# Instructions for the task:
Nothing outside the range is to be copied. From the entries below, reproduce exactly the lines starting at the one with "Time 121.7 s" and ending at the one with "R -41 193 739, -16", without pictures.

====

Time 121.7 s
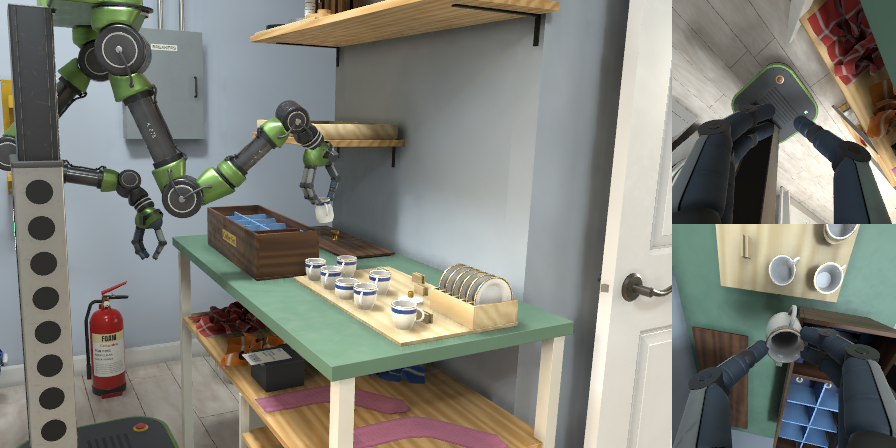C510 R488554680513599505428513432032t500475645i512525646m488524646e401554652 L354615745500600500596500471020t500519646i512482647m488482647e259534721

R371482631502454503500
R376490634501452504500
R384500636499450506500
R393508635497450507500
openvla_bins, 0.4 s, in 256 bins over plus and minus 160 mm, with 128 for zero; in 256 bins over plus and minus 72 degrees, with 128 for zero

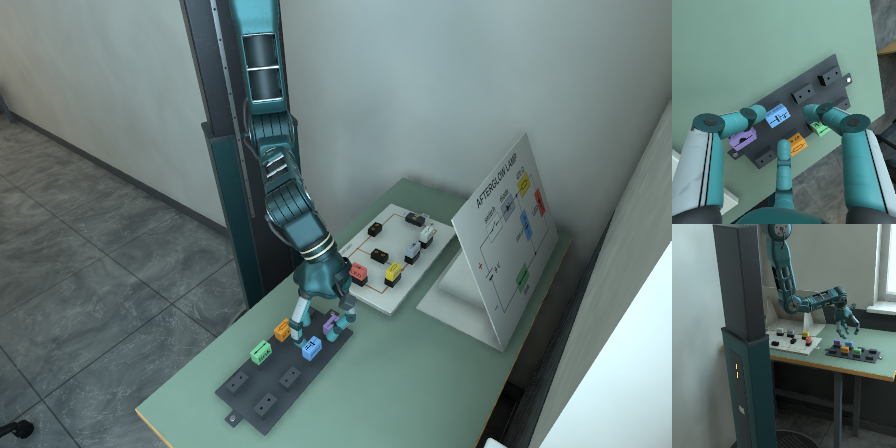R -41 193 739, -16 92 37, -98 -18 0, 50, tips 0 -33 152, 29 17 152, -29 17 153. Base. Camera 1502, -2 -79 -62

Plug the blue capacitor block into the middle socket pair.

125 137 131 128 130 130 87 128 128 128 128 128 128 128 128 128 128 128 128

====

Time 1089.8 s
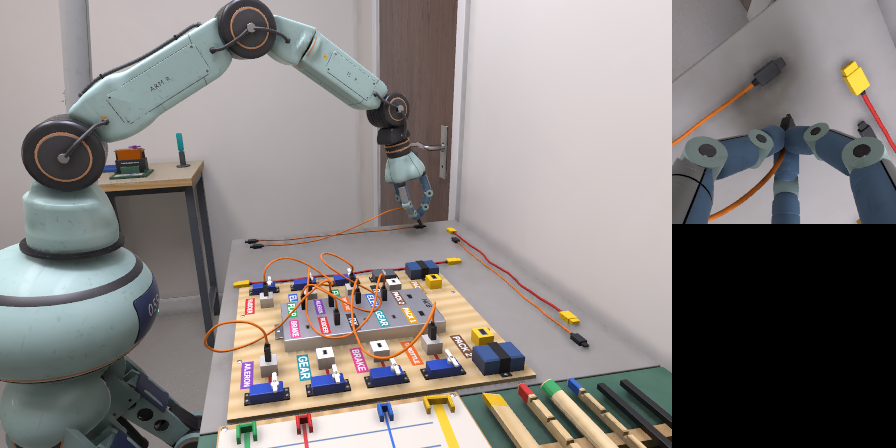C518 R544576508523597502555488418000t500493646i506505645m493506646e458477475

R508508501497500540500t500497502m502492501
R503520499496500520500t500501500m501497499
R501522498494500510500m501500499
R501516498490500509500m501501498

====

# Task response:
Time 121.7 s
C510 R488554680513599505428513432032t500475645i512525646m488524646e401554652 L354615745500600500596500471020t500519646i512482647m488482647e259534721

R371482631502454503500
R376490634501452504500
R384500636499450506500
R393508635497450507500
openvla_bins, 0.4 s, in 256 bins over plus and minus 160 mm, with 128 for zero; in 256 bins over plus and minus 72 degrees, with 128 for zero

R -41 193 739, -16 92 37, -98 -18 0, 50, tips 0 -33 152, 29 17 152, -29 17 153. Base. Camera 1502, -2 -79 -62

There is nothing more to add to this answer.